I have a dataset of a thousand 128 dimensional features in the shape of e.g. (1000,128).
I want to find the sorted nearest neighbors of a 128 dimensional feature in the shape of (128,1).
The distance in calculated via a Matrix Multiplication between dataset (1000,128) and feature (128,1) which would give an array of similarities in the shape of (1000,1) :
This is done via:
# features.shape=(1000,128) ; feature.shape=(128,1) ; similarities.shape=(1000,1)
similarities = features.dot(feature)
After calculating the distance (similarities), I'm finding the nearest neighbors using the code below:
# The n Nearest Neighbors Indexes (But Not Sorted)
nearest_neighbours_indexes_unsorted = np.argpartition(similarities, kth=-n)[-n:]
# The n Nearest Neighbors (But Not Sorted)
nearest_neighbours_similarities_unsorted = similarities[nearest_neighbours_indexes_unsorted]
# The Indexes of n Nearest Neighbors Sorted
nearest_neighbours_indexes_sorted = np.flip(nearest_neighbours_indexes_unsorted[np.argsort(nearest_neighbours_similarities_unsorted)], axis=0)
This code works very fast for millions of data (I'm interested if someone has a tip to make it faster) But I want to be able to find the nearest neighbors of more than one feature in one go:
One way is to calculate the above code for each feature in a loop (which is slow) and the other way is to change the code to accommodate for multidimensional indexing and here's where I'm stuck: I don't know how to write the above code for features in the shape of (128,n) and not (128,1).
Here's a helper function to select top n-largest
indices along a generic axis from a generic ndarray making use of np.argpartition
and np.take_along_axis
-
def take_largest_indices_along_axis(ar, n, axis):
s = ar.ndim*[slice(None,None,None)]
s[axis] = slice(-n,None,None)
idx = np.argpartition(ar, kth=-n, axis=axis)[tuple(s)]
sidx = np.take_along_axis(ar,idx, axis=axis).argsort(axis=axis)
return np.flip(np.take_along_axis(idx, sidx, axis=axis),axis=axis)
Extending this to get n-smallest indices -
def take_smallest_indices_along_axis(ar, n, axis):
s = ar.ndim*[slice(None,None,None)]
s[axis] = slice(None,n,None)
idx = np.argpartition(ar, kth=n, axis=axis)[tuple(s)]
sidx = np.take_along_axis(ar,idx, axis=axis).argsort(axis=axis)

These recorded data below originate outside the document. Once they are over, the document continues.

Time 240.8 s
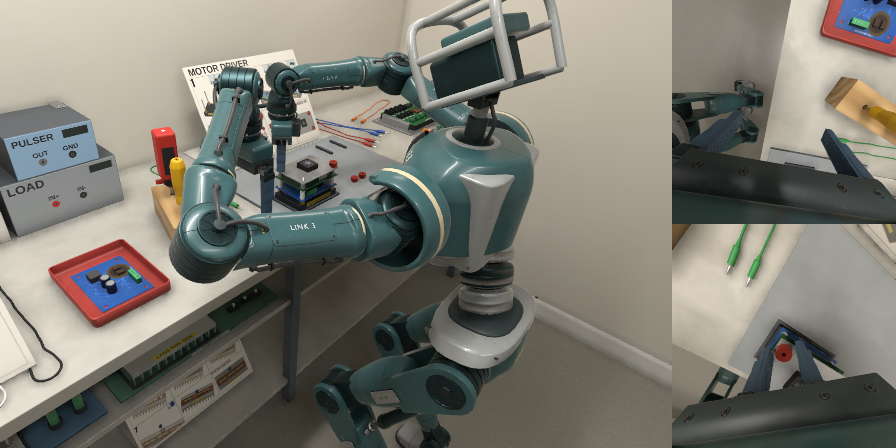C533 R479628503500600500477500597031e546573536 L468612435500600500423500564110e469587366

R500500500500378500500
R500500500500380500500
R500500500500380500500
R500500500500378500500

return np.take_along_axis(idx, sidx, axis=axis)
And extending these to select the largest or smallest n
elements themselves, it would be with a simple usage of np.take_along_axis
as listed next -
def take_largest_along_axis(ar, n, axis):
idx = take_largest_indices_along_axis(ar, n, axis)

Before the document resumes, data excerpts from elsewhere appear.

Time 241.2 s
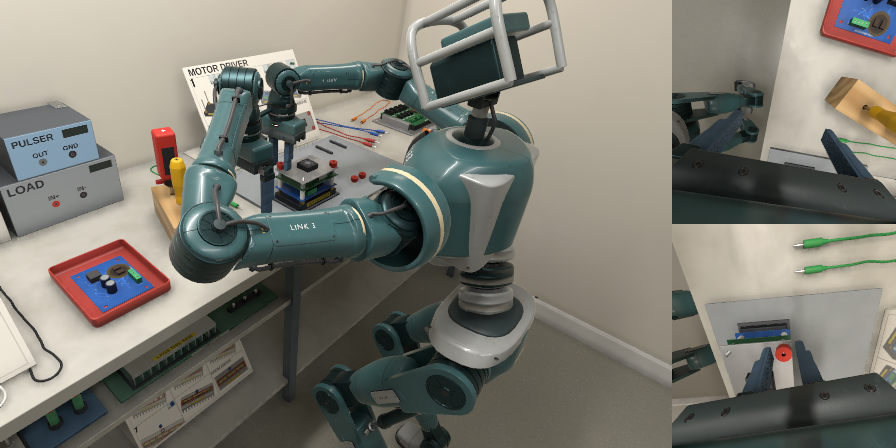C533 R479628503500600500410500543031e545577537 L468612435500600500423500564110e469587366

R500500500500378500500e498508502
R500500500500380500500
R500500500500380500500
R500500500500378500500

return np.take_along_axis(ar, idx, axis=axis)
def take_smallest_along_axis(ar, n, axis):
idx = take_smallest_indices_along_axis(ar, n, axis)
return np.take_along_axis(ar, idx, axis=axis)
Sample runs
# Sample setup
In [200]: np.random.seed(0)
...: ar = np.random.randint(0,99,(5,5))
In [201]: ar
Out[201]:
array([[44, 47, 64, 67, 67],
[ 9, 83, 21, 36, 87],
[70, 88, 88, 12, 58],
[65, 39, 87, 46, 88],
[81, 37, 25, 77, 72]])
Take largest n
indices, elements along axis -
In [202]: take_largest_indices_along_axis(ar, n=2, axis=0)
Out[202]:
array([[4, 2, 2, 4, 3],
[2, 1, 3, 0, 1]])
In [203]: take_largest_indices_along_axis(ar, n=2, axis=1)
Out[203]:
array([[4, 3],
[4, 1],
[2, 1],
[4, 2],
[0, 3]])
In [251]: take_largest_along_axis(ar, n=2, axis=0)
Out[251]:
array([[81, 88, 88, 77, 88],
[70, 83, 87, 67, 87]])
In [252]: take_largest_along_axis(ar, n=2, axis=1)
Out[252]:
array([[67, 67],
[87, 83],
[88, 88],
[88, 87],
[81, 77]])
Take smallest n
indices, elements along axis -
In [232]: take_smallest_indices_along_axis(ar, n=2, axis=0)
Out[232]:
array([[1, 4, 1, 2, 2],
[0, 3, 4, 1, 0]])
In [233]: take_smallest_indices_along_axis(ar, n=2, axis=1)
Out[233]:
array([[0, 1],
[0, 2],
[3, 4],
[1, 3],
[2, 1]])
In [253]: take_smallest_along_axis(ar, n=2, axis=0)
Out[253]:
array([[ 9, 37, 21, 12, 58],
[44, 39, 25, 36, 67]])
In [254]: take_smallest_along_axis(ar, n=2, axis=1)
Out[254]:
array([[44, 47],
[ 9, 21],
[12, 58],
[39, 46],
[25, 37]])
For our case, let's assume the input is similarities
and is of shape (1000,128)
representing 1000 data points and 128 features and that we want to look for largest say n=10
features for each of those data points, then it would be -
take_largest_indices_along_axis(similarities, n=10, axis=1) # indices
take_largest_along_axis(similarities, n=10, axis=1) # elements
The final indices/values array would be of shape (1000, n)
.
Sample run with the given dataset shape -
In [257]: np.random.seed(0)
...: similarities = np.random.randint(0,99,(1000,128))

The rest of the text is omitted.